# Taylor polynomial approximation- Help!

## Main Question or Discussion Point

Use Taylor's theorem to determine the degree of the Maclaurin polynomial required for the error in the approximation of the function to be less than .001.

e^.3

I really, really don't know what to do for this one, and I have a quiz tomorrow. I have read through the section in the book, but I am frustrated and can't figure out what kind of method I should use to solve these types of problems.

lurflurf
Homework Helper
Do you know the remainder?
exp(x)=1+x+x^2/2+x^3/6+x^4/24+...+x^n/n!+R
R is the error and can be written different ways for different situations
ie
R=f^(n+1)(u)/(n+1)!
ie the formula can be made exact by evaluating the final term at x* with 0<=u<=x for some x* in the case of exp we have terms like x^k/k! so the remainder looks like
u^(n+1)/(n+1)!
it is usually hard to find u so we instead chose n so that u des not mater ie
we want n so that
u^(n+1)/(n+1)!<.001
we do not know u but we know (since exp is increasing on [0,.3])
u^(n+1)/(n+1)!<.3^(n+1)/(n+1)!
so that if
.3^(n+1)/(n+1)!<.001
then
u^(n+1)/(n+1)!<.001
so we do not need u, but we may end up with n larger than needed
solve
.3^(n+1)/(n+1)!<.001
for n
then the maclaurin polynomial of degree n has error<.001

So is the procedure to take the derivatives and plug in 0 (since c=0) and find an expression for the n+1 derivative?

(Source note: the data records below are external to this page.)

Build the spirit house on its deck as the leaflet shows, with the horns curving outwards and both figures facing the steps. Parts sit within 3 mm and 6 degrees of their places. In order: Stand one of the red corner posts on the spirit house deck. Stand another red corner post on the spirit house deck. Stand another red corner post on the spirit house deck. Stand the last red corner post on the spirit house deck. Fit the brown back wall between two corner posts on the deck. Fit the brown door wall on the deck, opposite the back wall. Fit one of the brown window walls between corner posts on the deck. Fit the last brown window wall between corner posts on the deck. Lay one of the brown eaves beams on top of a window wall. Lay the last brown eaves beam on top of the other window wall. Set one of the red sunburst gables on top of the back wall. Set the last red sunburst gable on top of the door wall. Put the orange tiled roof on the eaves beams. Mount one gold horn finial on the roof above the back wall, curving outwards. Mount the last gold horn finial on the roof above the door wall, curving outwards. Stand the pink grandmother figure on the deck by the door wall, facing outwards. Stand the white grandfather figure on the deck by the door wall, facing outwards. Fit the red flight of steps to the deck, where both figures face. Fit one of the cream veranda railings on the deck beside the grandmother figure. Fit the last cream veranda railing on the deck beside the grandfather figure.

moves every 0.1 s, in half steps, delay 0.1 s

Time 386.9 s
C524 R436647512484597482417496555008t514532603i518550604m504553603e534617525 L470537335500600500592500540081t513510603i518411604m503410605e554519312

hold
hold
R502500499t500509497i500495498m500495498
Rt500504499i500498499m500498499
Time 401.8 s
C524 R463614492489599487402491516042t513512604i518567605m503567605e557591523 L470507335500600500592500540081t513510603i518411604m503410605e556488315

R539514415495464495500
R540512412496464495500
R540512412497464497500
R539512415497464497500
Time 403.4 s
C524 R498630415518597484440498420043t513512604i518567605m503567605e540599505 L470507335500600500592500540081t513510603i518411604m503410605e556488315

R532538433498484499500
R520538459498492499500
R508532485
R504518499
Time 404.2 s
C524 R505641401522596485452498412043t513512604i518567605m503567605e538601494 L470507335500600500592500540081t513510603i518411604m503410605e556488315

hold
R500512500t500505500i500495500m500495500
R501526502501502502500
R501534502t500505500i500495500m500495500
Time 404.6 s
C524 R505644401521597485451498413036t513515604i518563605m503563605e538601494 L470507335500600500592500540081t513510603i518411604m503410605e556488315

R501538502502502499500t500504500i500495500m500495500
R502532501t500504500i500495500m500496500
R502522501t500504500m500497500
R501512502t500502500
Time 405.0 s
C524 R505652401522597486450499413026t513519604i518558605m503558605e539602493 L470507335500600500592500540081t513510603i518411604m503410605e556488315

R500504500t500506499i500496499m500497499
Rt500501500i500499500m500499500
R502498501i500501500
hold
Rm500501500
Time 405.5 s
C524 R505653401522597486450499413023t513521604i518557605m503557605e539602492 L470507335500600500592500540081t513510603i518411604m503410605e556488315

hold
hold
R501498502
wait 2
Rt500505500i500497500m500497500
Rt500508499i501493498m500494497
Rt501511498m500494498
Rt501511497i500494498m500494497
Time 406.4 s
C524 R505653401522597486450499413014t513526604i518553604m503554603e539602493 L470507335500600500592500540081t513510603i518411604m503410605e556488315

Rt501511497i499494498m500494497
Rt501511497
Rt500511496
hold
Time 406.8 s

f'(c) = 1 f''(c)=1 f'''(c) =1 ......

so the n+1 derivative is 1

So Rn= 1/(n+1)! * (.3) ^(n+1)

Then I set up an equality to find n so that Rn < .001

and n = 3 ???

lurflurf
Homework Helper
yes
we also want n an integer, so just round up
that is take the first n so that
.3^(n+1)/(n+1)!<.001

do you see how you might do
say
approximate
1/(1-x)
at x=1.1 to an error less than .005
or aproximate
sin(x) at x=.001 to an error less than .00001

lurflurf
Homework Helper
sorry we should have

Do you know the remainder?
exp(x)=1+x+x^2/2+x^3/6+x^4/24+...+x^n/n!+R
R is the error and can be written different ways for different situations
ie
R=f^(n+1)(u)/(n+1)!
ie the formula can be made exact by evaluating the final term at x* with 0<=u<=x for some x* in the case of exp we have terms like x^k/k! so the remainder looks like
e^u/(n+1)!
it is usually hard to find u so we instead chose n so that u des not mater ie
we want n so that
e^u/(n+1)!<.001
we do not know u but we know (since exp is increasing on [0,.3])
u^(n+1)/(n+1)!<e^.3/(n+1)!
so that if
e^.3/(n+1)!<.001
then
e^u/(n+1)!<.001
so we do not need u, but we may end up with n larger than needed
solve
e^u/(n+1)!<.001
for n
then the maclaurin polynomial of degree n has error<.001